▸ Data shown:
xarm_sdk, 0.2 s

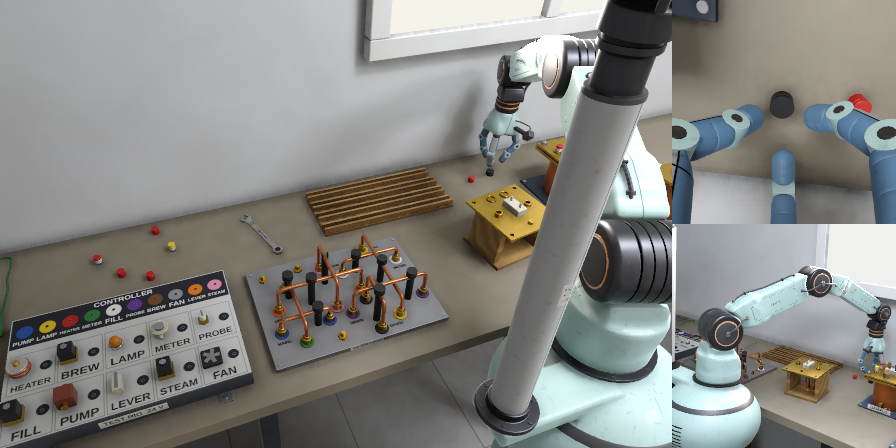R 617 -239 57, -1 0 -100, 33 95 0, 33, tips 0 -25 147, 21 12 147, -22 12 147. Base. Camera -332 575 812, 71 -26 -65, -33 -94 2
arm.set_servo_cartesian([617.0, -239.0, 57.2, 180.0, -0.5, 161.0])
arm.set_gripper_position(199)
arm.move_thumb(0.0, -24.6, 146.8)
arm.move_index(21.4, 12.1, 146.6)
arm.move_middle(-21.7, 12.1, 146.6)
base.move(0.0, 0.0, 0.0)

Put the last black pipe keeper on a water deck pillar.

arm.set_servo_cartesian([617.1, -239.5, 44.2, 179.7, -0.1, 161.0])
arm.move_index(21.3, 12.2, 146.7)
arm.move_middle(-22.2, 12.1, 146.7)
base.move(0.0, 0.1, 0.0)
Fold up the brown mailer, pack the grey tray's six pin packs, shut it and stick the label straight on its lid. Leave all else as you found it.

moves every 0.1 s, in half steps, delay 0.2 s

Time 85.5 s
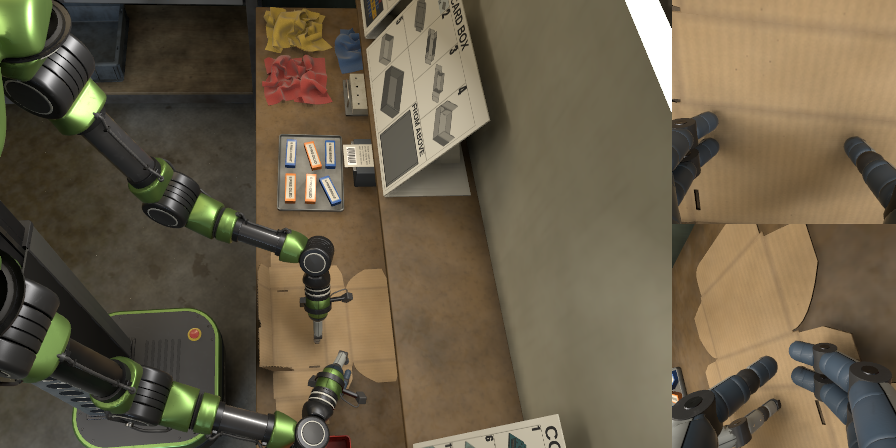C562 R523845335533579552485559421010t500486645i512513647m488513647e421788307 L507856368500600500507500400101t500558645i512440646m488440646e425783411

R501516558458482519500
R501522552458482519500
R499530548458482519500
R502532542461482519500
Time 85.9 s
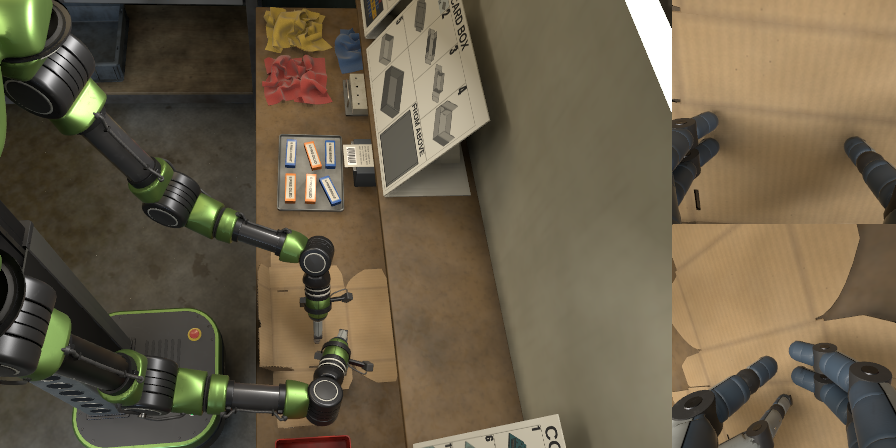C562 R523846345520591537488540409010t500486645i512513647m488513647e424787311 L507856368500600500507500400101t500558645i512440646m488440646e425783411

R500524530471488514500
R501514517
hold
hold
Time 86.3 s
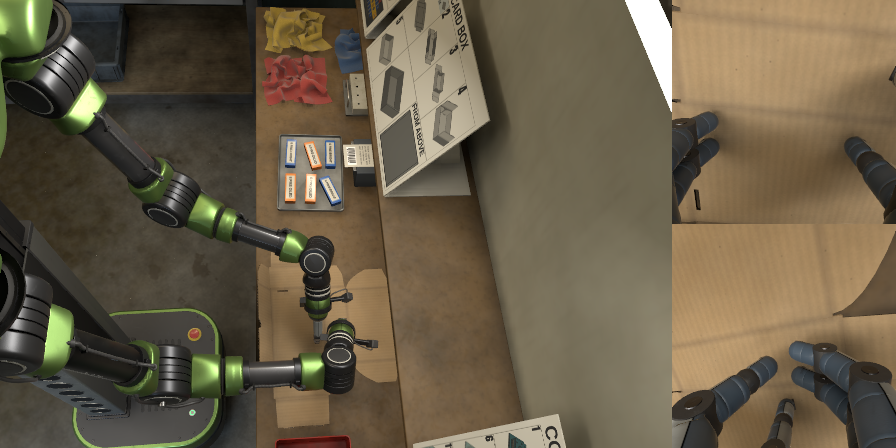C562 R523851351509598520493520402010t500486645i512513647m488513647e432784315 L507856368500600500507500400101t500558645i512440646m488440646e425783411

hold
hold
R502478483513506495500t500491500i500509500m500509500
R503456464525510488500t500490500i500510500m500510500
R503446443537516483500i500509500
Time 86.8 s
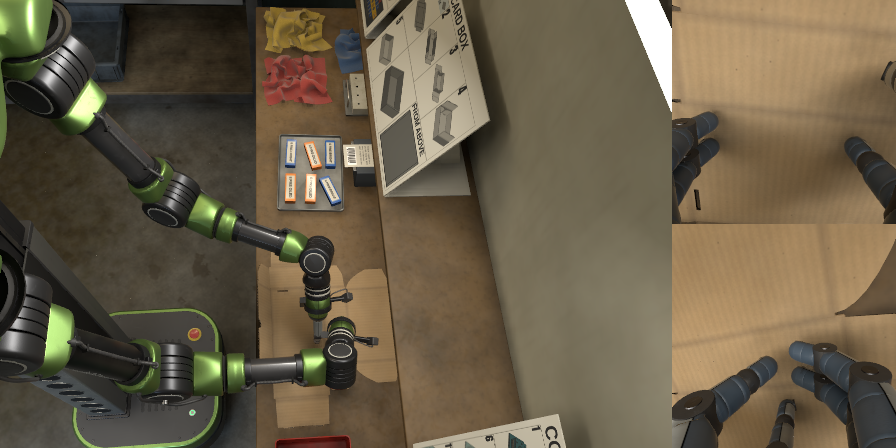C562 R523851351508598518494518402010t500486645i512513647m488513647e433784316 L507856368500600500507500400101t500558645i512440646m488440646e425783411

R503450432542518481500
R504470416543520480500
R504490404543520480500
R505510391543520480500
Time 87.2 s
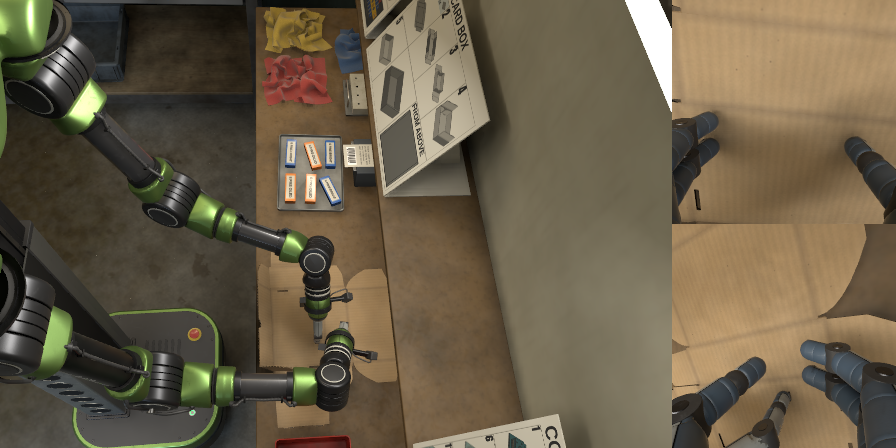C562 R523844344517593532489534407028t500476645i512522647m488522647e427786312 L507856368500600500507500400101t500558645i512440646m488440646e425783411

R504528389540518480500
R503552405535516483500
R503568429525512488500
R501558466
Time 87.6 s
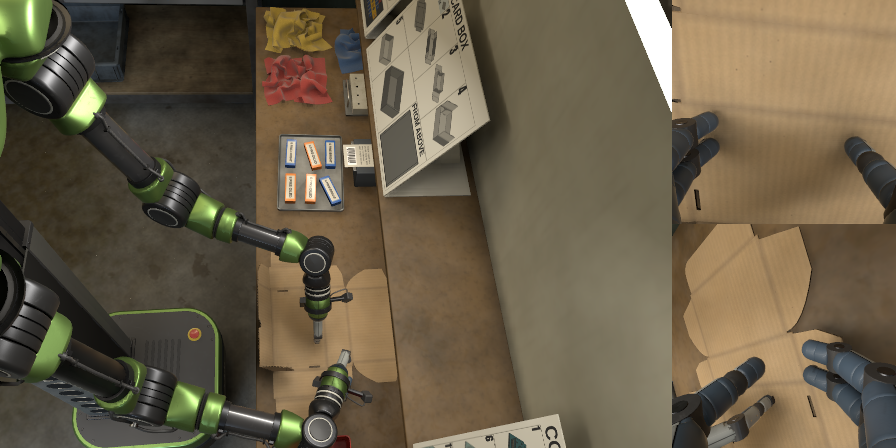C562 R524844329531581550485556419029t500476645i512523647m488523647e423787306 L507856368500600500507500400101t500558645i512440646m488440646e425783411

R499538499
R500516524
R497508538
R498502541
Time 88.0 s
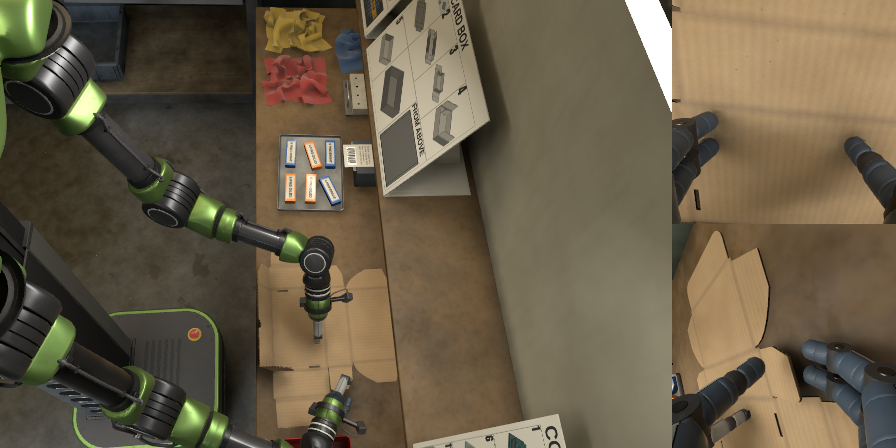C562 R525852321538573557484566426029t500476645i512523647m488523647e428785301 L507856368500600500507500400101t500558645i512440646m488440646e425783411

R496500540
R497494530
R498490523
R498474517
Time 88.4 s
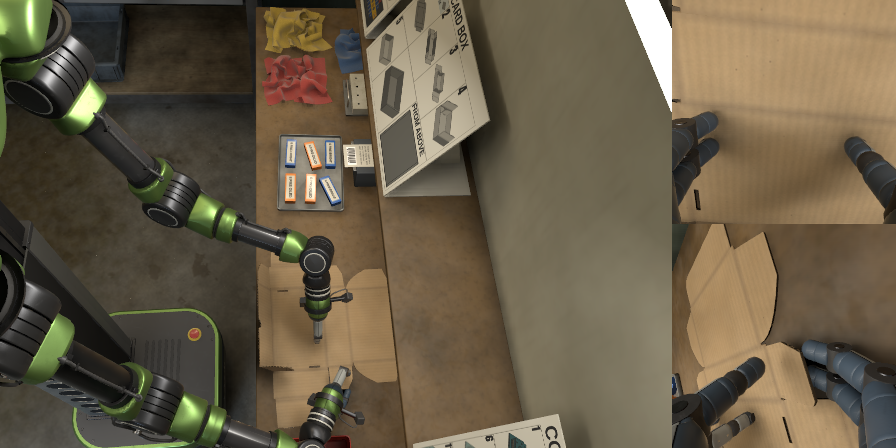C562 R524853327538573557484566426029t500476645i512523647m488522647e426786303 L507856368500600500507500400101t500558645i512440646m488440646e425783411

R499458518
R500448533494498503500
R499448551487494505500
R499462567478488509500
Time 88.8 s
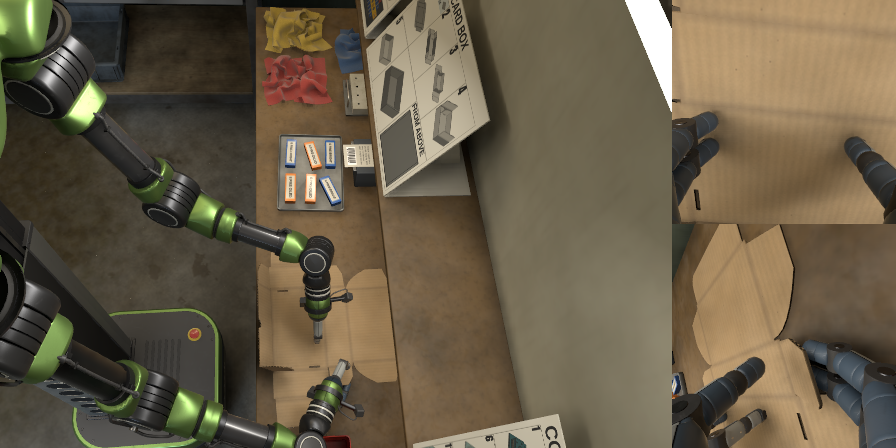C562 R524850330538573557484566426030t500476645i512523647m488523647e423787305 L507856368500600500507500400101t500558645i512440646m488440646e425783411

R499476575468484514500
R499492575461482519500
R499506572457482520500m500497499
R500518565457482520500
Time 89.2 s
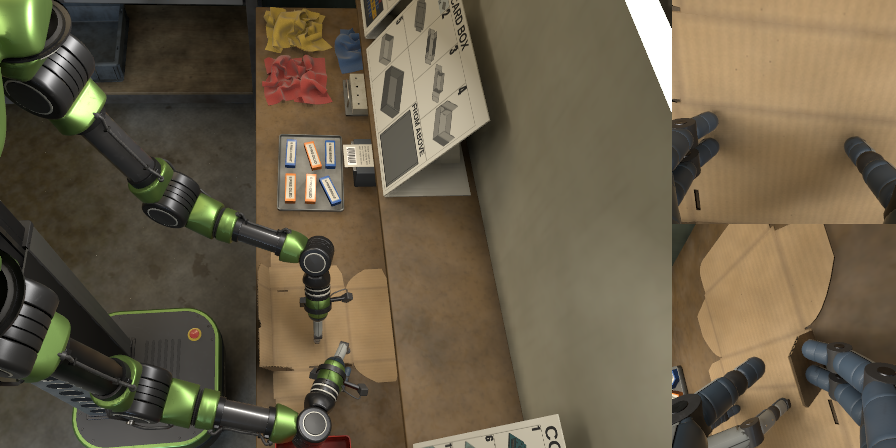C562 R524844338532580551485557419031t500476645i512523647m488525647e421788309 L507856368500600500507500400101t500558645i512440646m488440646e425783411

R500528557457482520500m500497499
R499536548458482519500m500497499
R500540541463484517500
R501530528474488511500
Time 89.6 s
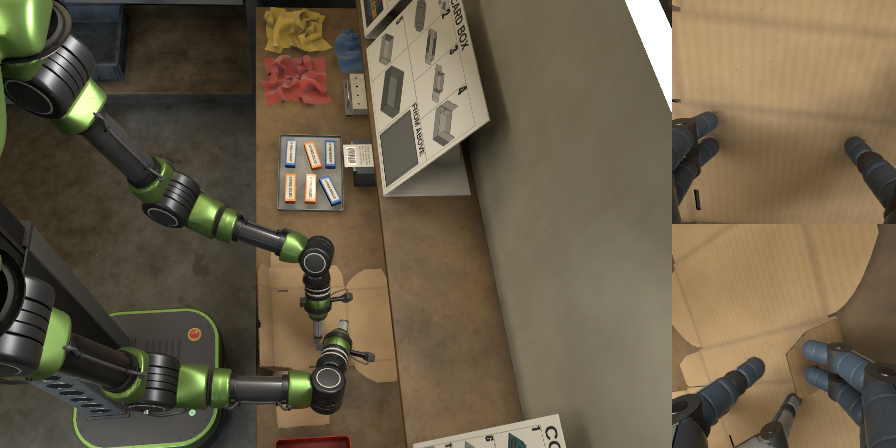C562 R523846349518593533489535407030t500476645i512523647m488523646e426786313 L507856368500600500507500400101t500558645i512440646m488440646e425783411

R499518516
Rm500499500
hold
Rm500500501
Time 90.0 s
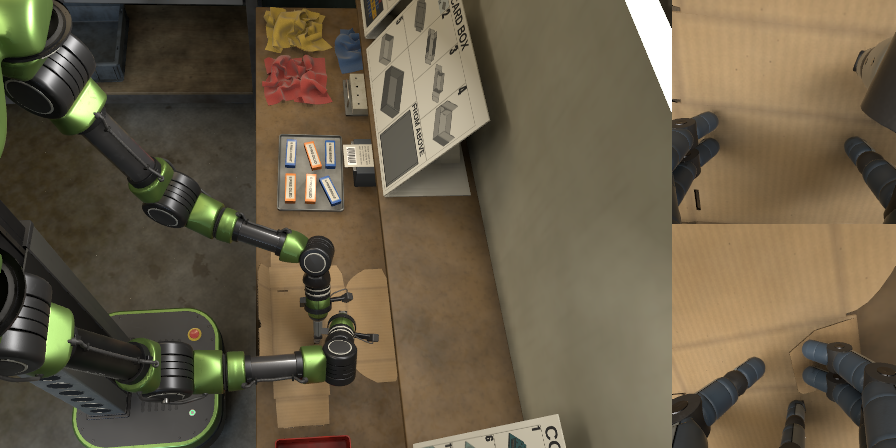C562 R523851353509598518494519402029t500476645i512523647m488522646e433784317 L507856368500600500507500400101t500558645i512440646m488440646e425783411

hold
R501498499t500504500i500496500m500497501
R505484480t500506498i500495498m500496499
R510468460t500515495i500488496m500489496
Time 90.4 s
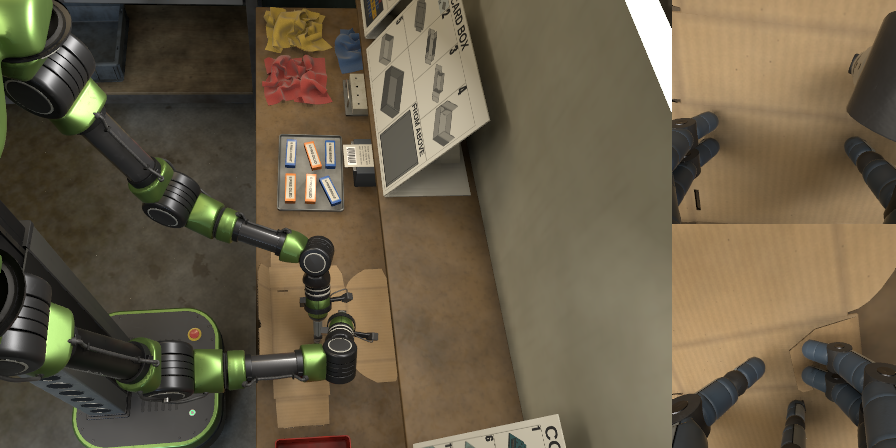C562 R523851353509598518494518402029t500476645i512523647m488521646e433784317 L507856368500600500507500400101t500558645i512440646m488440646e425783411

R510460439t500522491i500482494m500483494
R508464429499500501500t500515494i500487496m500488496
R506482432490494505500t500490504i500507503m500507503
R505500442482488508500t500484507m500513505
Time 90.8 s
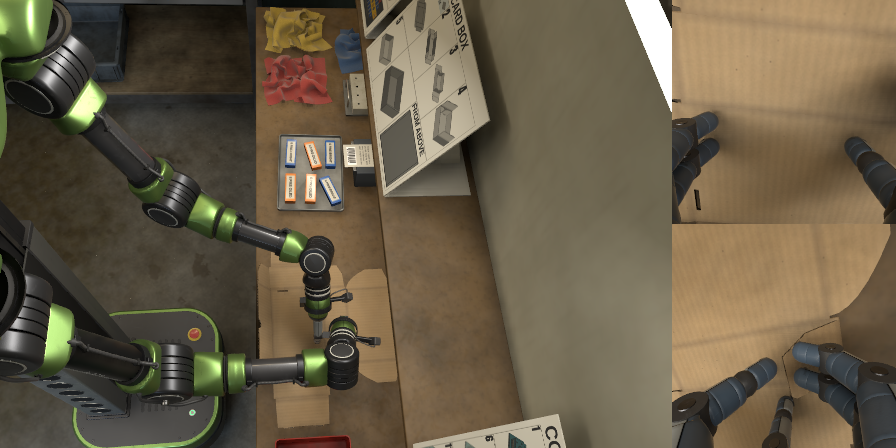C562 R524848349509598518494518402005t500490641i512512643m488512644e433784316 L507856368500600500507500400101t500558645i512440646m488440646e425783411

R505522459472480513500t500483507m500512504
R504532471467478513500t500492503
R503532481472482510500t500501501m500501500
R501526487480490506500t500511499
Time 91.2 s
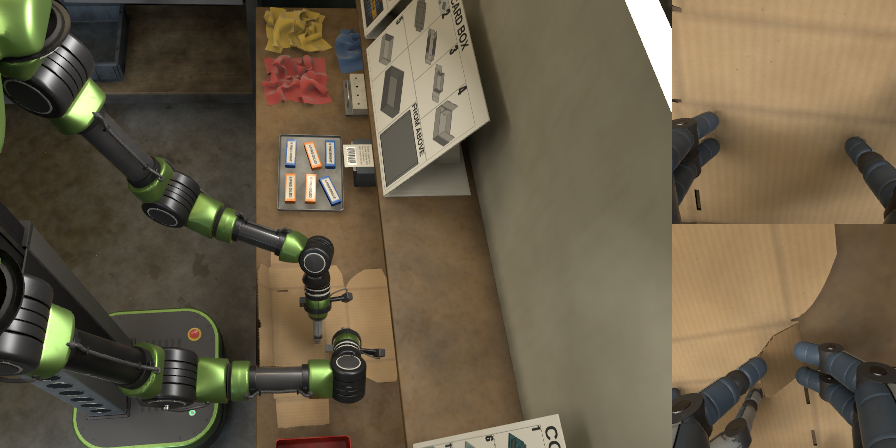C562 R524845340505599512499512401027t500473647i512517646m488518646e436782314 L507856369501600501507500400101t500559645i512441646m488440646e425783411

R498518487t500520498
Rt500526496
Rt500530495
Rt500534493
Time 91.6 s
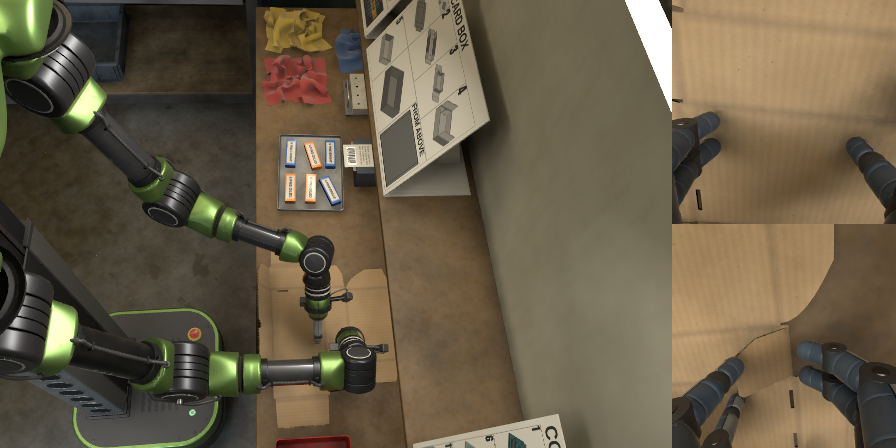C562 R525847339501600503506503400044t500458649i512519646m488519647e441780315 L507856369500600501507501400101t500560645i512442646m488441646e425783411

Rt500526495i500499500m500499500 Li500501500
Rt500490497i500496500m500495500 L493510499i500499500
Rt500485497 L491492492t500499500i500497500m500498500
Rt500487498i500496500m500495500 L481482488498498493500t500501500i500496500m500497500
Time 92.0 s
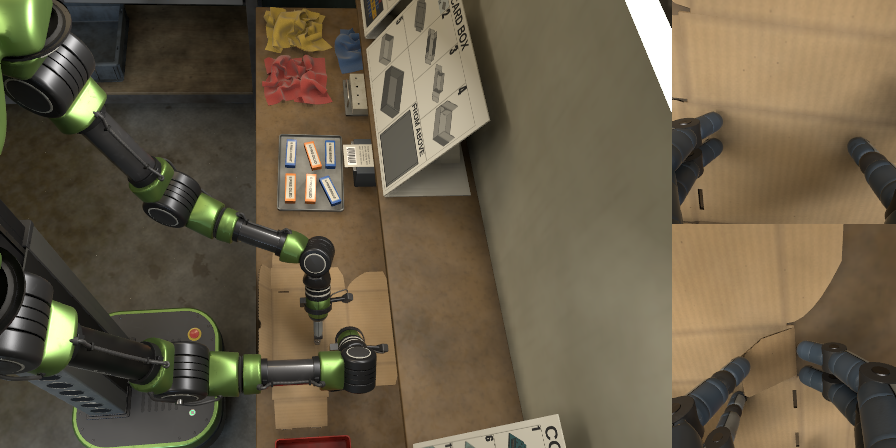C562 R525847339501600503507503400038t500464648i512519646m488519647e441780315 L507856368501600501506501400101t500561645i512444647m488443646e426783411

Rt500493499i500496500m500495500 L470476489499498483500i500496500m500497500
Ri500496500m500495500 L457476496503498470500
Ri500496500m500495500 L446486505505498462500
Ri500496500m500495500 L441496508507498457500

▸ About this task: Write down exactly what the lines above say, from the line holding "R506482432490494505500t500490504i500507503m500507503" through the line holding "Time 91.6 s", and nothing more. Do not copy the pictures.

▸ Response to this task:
R506482432490494505500t500490504i500507503m500507503
R505500442482488508500t500484507m500513505
Time 90.8 s
C562 R524848349509598518494518402005t500490641i512512643m488512644e433784316 L507856368500600500507500400101t500558645i512440646m488440646e425783411

R505522459472480513500t500483507m500512504
R504532471467478513500t500492503
R503532481472482510500t500501501m500501500
R501526487480490506500t500511499
Time 91.2 s
C562 R524845340505599512499512401027t500473647i512517646m488518646e436782314 L507856369501600501507500400101t500559645i512441646m488440646e425783411

R498518487t500520498
Rt500526496
Rt500530495
Rt500534493
Time 91.6 s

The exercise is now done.